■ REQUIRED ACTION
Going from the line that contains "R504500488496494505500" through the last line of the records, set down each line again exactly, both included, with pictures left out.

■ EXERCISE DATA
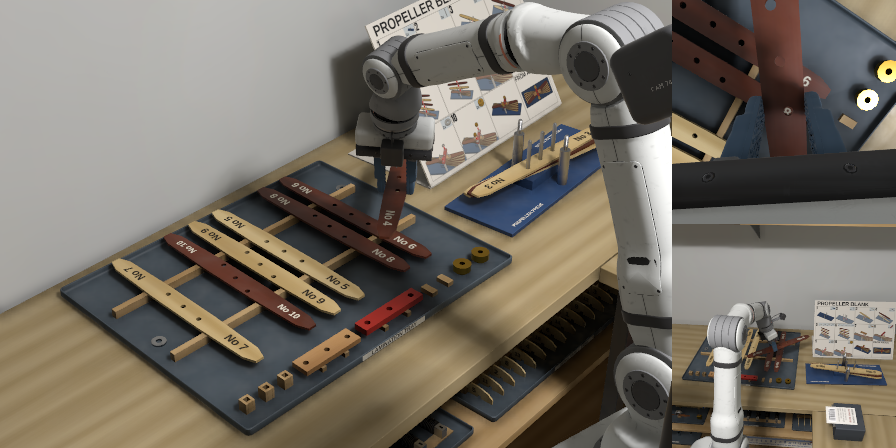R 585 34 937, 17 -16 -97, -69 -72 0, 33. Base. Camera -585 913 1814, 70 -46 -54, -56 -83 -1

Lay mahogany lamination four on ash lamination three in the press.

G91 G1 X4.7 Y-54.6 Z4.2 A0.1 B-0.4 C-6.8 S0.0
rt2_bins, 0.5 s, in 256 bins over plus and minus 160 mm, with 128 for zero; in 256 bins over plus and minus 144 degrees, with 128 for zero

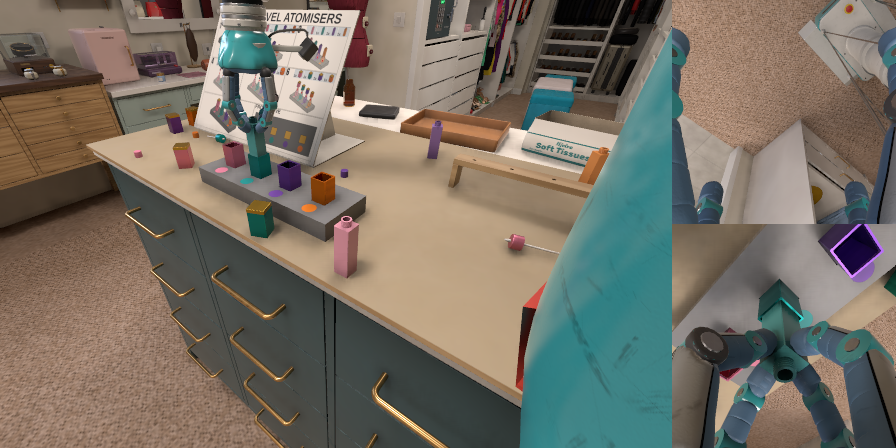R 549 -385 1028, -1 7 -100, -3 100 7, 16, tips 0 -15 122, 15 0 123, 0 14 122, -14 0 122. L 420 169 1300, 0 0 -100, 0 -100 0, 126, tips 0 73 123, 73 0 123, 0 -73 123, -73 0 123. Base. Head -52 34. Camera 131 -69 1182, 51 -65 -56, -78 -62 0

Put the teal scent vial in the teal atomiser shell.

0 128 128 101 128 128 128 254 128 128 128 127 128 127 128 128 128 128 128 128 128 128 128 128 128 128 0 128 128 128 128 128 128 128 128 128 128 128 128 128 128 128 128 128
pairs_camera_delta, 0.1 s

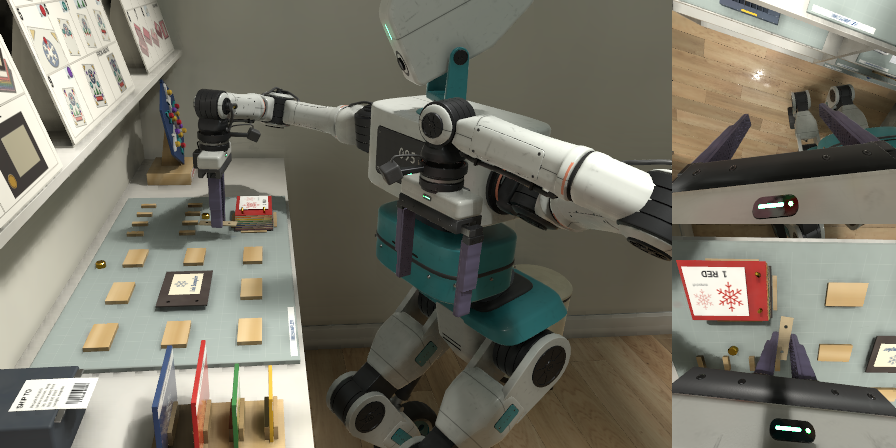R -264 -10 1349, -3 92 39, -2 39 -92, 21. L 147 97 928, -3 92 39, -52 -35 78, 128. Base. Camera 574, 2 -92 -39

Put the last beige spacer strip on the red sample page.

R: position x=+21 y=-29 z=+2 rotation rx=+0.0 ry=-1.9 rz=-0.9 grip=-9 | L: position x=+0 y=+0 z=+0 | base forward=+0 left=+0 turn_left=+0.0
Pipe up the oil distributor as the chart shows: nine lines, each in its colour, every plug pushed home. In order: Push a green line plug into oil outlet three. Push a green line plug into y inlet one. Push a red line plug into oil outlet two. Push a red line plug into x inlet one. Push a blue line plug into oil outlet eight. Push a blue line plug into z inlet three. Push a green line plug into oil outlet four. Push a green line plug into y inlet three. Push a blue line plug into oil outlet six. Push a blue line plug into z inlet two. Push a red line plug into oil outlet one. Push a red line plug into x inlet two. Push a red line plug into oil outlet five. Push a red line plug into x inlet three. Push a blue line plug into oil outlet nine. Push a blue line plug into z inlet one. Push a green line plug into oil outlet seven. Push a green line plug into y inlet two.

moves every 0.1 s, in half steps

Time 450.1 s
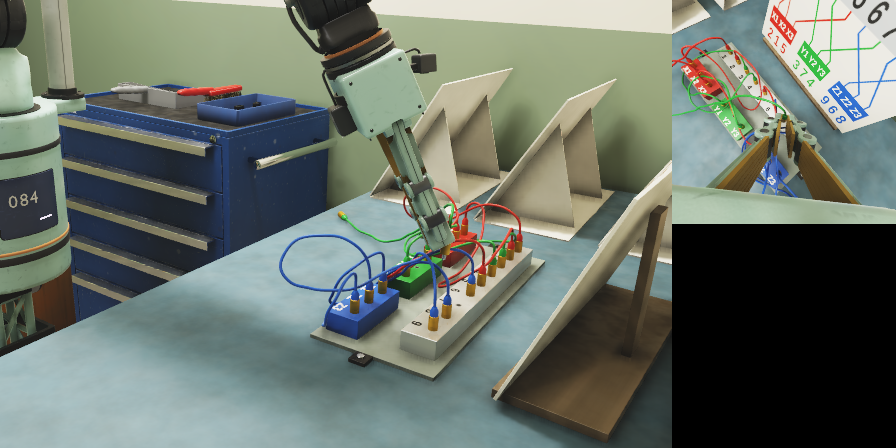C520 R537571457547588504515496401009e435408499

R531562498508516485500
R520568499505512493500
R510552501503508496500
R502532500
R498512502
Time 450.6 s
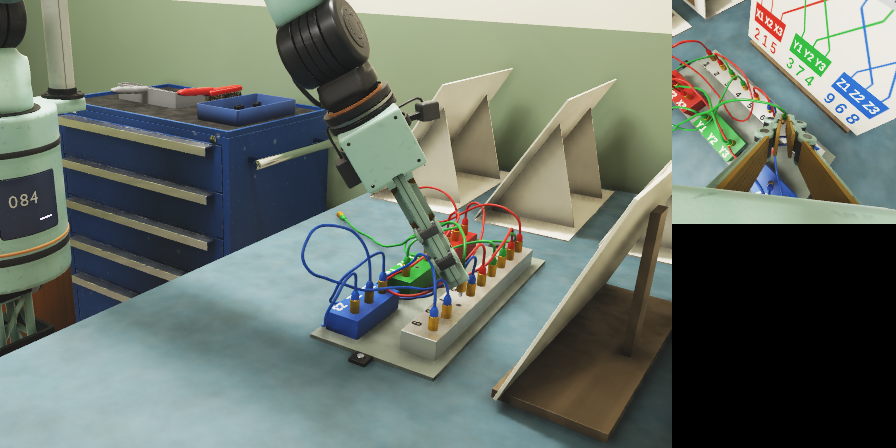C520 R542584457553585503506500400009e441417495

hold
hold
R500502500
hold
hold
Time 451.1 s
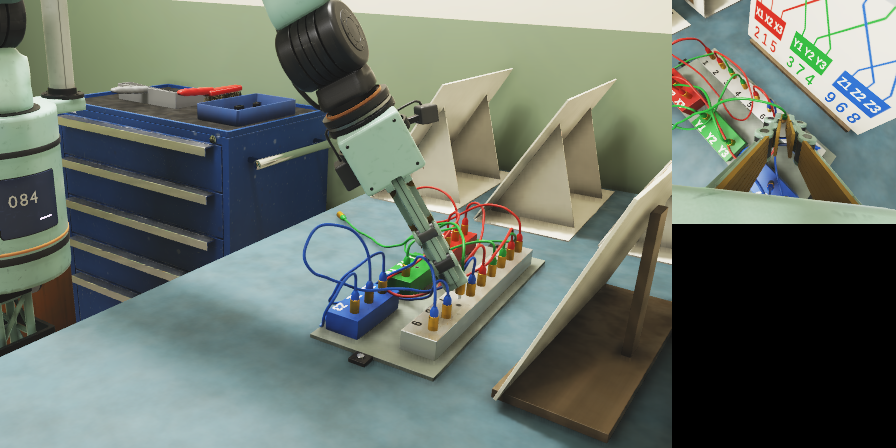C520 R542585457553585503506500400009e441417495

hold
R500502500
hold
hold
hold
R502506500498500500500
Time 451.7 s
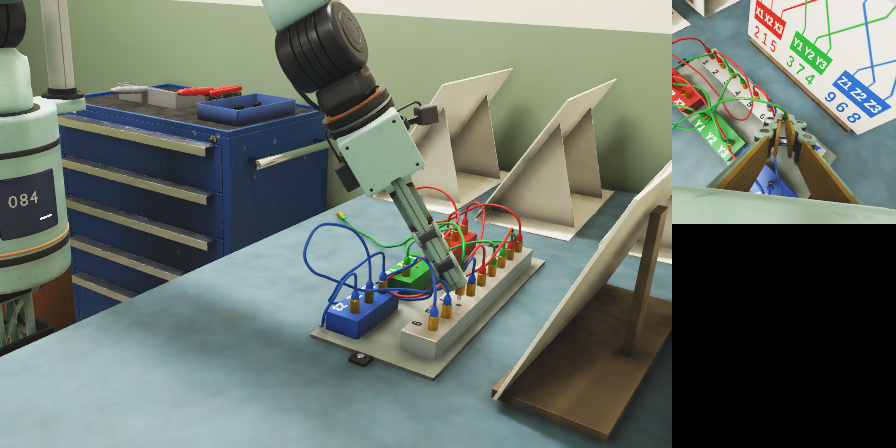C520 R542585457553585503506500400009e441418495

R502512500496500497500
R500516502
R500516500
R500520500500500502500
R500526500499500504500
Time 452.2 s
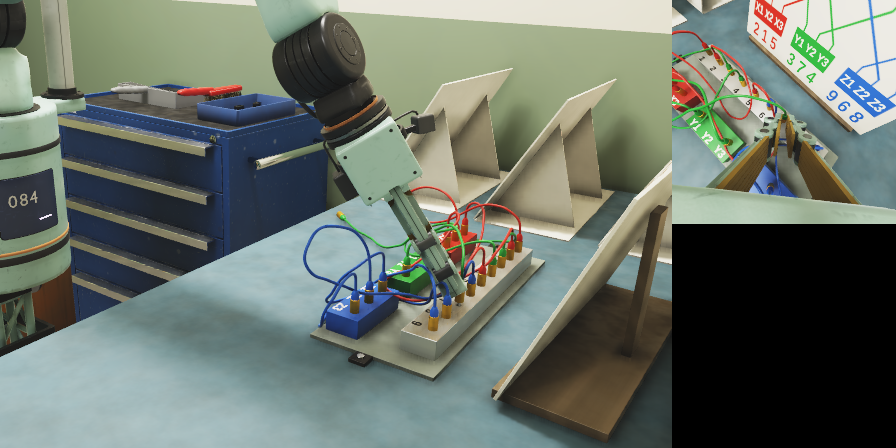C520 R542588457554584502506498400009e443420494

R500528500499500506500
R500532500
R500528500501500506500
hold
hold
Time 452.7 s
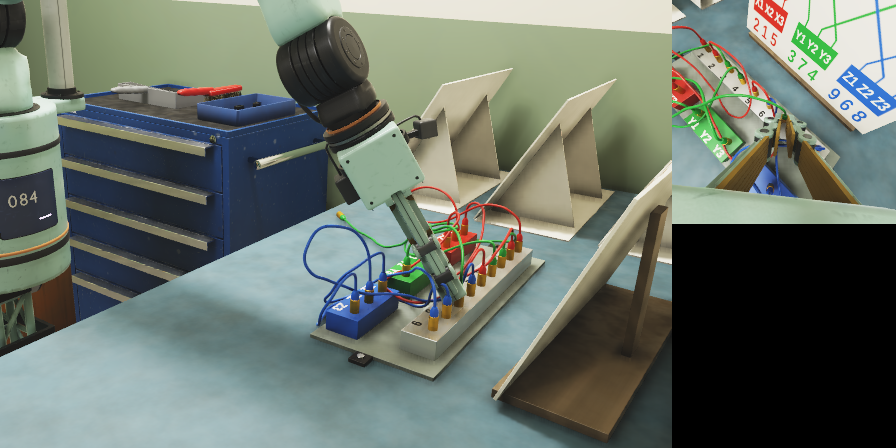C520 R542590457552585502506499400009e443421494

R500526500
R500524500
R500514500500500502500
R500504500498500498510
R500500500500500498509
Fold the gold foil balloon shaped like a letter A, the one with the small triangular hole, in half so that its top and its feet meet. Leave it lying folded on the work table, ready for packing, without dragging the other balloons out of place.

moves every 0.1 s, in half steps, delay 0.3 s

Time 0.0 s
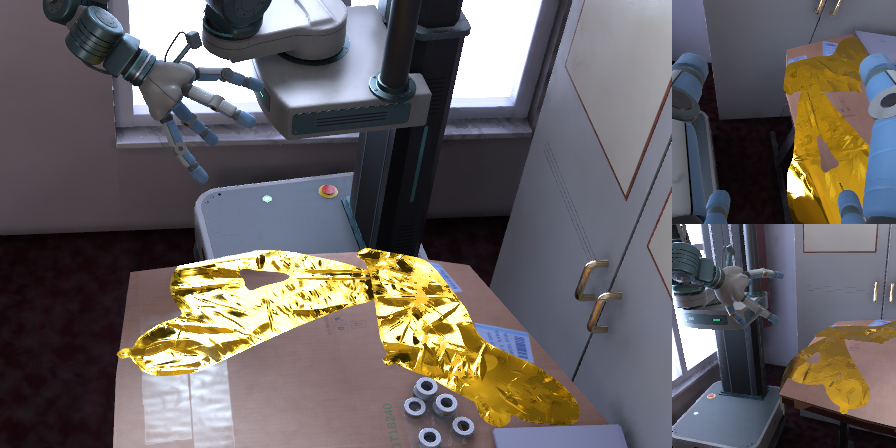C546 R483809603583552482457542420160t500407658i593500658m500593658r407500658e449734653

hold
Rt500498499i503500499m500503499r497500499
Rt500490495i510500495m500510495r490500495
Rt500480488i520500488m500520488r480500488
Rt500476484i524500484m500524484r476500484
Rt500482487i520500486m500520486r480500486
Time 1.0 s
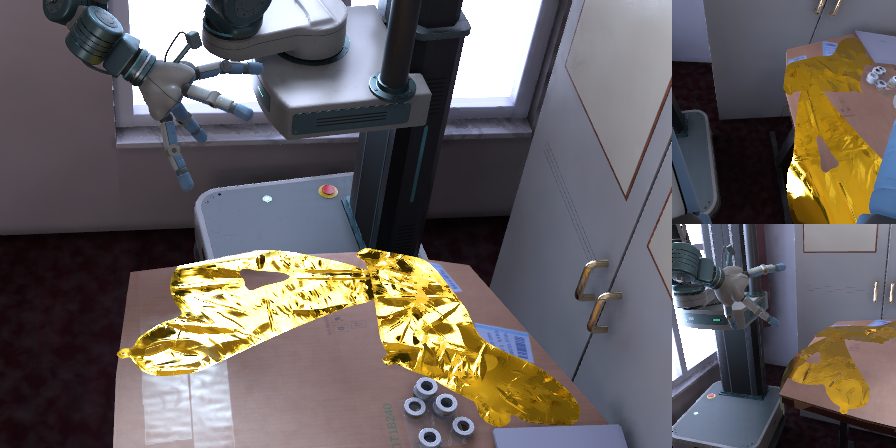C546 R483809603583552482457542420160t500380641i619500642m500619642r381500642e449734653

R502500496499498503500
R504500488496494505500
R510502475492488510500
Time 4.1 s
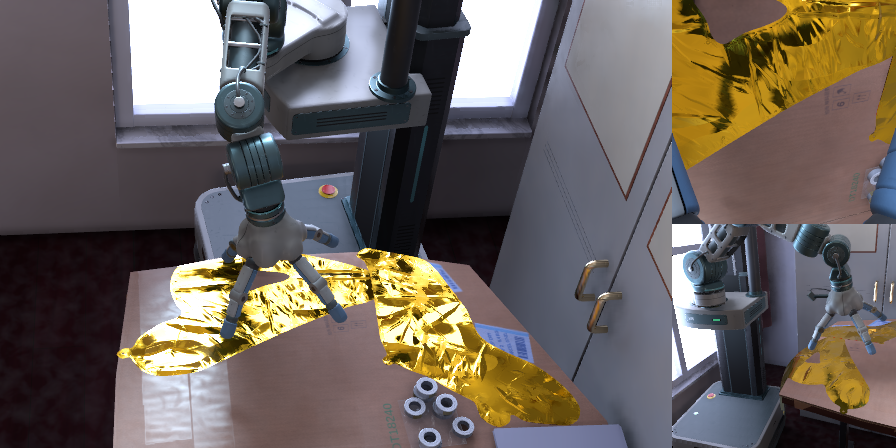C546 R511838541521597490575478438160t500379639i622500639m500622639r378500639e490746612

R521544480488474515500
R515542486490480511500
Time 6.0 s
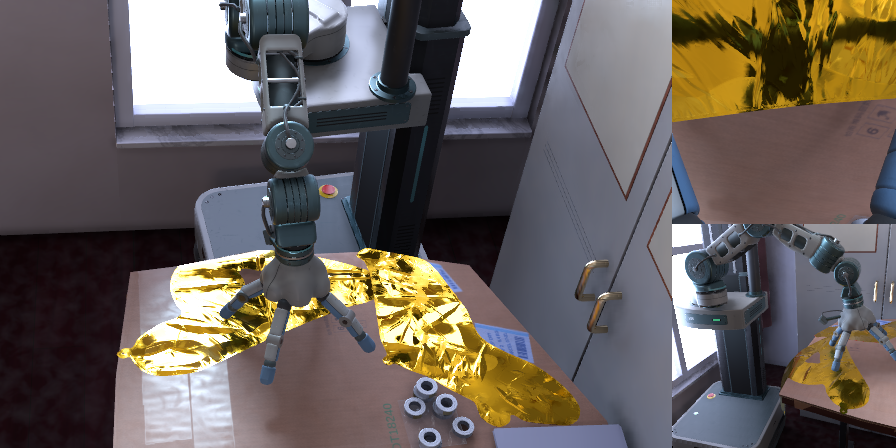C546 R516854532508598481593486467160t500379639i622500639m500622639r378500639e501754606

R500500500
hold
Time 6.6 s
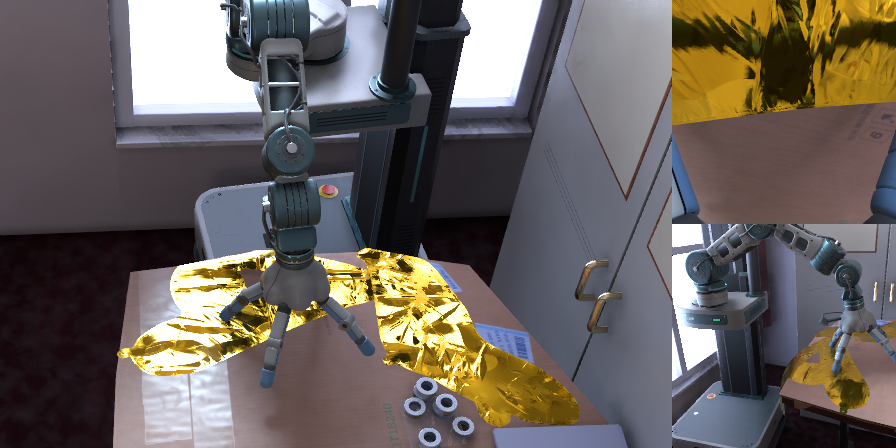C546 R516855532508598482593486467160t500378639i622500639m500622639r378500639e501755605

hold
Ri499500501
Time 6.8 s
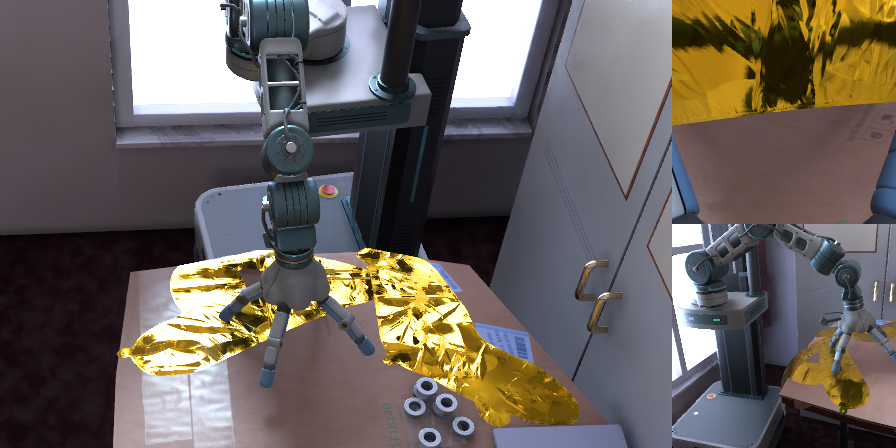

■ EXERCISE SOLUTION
R504500488496494505500
R510502475492488510500
Time 4.1 s
C546 R511838541521597490575478438160t500379639i622500639m500622639r378500639e490746612

R521544480488474515500
R515542486490480511500
Time 6.0 s
C546 R516854532508598481593486467160t500379639i622500639m500622639r378500639e501754606

R500500500
hold
Time 6.6 s
C546 R516855532508598482593486467160t500378639i622500639m500622639r378500639e501755605

hold
Ri499500501
Time 6.8 s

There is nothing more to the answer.